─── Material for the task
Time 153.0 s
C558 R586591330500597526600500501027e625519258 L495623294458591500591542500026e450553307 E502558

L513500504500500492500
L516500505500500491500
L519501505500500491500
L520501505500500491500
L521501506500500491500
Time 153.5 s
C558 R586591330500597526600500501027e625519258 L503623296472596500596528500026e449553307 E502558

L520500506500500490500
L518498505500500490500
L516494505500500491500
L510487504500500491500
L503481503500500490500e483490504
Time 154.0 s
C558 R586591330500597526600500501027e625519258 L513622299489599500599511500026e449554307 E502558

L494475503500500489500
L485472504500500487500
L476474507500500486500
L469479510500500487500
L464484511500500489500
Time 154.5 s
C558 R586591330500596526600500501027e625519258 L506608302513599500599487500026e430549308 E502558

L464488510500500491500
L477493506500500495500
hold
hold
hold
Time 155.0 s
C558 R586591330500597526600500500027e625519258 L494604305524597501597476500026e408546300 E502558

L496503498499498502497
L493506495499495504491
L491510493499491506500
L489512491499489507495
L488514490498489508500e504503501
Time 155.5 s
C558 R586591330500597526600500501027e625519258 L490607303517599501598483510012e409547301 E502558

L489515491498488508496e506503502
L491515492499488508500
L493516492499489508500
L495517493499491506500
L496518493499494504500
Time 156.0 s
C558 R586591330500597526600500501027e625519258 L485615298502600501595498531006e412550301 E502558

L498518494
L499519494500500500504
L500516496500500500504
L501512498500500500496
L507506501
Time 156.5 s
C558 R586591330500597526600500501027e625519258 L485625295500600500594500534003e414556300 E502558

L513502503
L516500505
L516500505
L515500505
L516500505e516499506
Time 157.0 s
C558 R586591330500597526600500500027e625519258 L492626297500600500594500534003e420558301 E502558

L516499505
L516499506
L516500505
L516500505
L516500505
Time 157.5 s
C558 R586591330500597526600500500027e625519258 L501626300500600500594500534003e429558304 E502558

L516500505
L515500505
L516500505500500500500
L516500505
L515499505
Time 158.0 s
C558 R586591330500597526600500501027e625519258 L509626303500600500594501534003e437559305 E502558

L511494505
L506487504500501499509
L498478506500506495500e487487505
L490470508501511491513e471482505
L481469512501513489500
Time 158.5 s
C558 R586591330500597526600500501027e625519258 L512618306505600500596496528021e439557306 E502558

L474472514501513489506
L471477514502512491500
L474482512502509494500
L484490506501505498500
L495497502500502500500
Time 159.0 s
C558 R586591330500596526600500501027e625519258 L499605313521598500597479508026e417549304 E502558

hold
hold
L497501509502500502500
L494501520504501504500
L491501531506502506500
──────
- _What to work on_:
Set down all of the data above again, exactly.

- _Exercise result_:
Time 153.0 s
C558 R586591330500597526600500501027e625519258 L495623294458591500591542500026e450553307 E502558

L513500504500500492500
L516500505500500491500
L519501505500500491500
L520501505500500491500
L521501506500500491500
Time 153.5 s
C558 R586591330500597526600500501027e625519258 L503623296472596500596528500026e449553307 E502558

L520500506500500490500
L518498505500500490500
L516494505500500491500
L510487504500500491500
L503481503500500490500e483490504
Time 154.0 s
C558 R586591330500597526600500501027e625519258 L513622299489599500599511500026e449554307 E502558

L494475503500500489500
L485472504500500487500
L476474507500500486500
L469479510500500487500
L464484511500500489500
Time 154.5 s
C558 R586591330500596526600500501027e625519258 L506608302513599500599487500026e430549308 E502558

L464488510500500491500
L477493506500500495500
hold
hold
hold
Time 155.0 s
C558 R586591330500597526600500500027e625519258 L494604305524597501597476500026e408546300 E502558

L496503498499498502497
L493506495499495504491
L491510493499491506500
L489512491499489507495
L488514490498489508500e504503501
Time 155.5 s
C558 R586591330500597526600500501027e625519258 L490607303517599501598483510012e409547301 E502558

L489515491498488508496e506503502
L491515492499488508500
L493516492499489508500
L495517493499491506500
L496518493499494504500
Time 156.0 s
C558 R586591330500597526600500501027e625519258 L485615298502600501595498531006e412550301 E502558

L498518494
L499519494500500500504
L500516496500500500504
L501512498500500500496
L507506501
Time 156.5 s
C558 R586591330500597526600500501027e625519258 L485625295500600500594500534003e414556300 E502558

L513502503
L516500505
L516500505
L515500505
L516500505e516499506
Time 157.0 s
C558 R586591330500597526600500500027e625519258 L492626297500600500594500534003e420558301 E502558

L516499505
L516499506
L516500505
L516500505
L516500505
Time 157.5 s
C558 R586591330500597526600500500027e625519258 L501626300500600500594500534003e429558304 E502558

L516500505
L515500505
L516500505500500500500
L516500505
L515499505
Time 158.0 s
C558 R586591330500597526600500501027e625519258 L509626303500600500594501534003e437559305 E502558

L511494505
L506487504500501499509
L498478506500506495500e487487505
L490470508501511491513e471482505
L481469512501513489500
Time 158.5 s
C558 R586591330500597526600500501027e625519258 L512618306505600500596496528021e439557306 E502558

L474472514501513489506
L471477514502512491500
L474482512502509494500
L484490506501505498500
L495497502500502500500
Time 159.0 s
C558 R586591330500596526600500501027e625519258 L499605313521598500597479508026e417549304 E502558

hold
hold
L497501509502500502500
L494501520504501504500
L491501531506502506500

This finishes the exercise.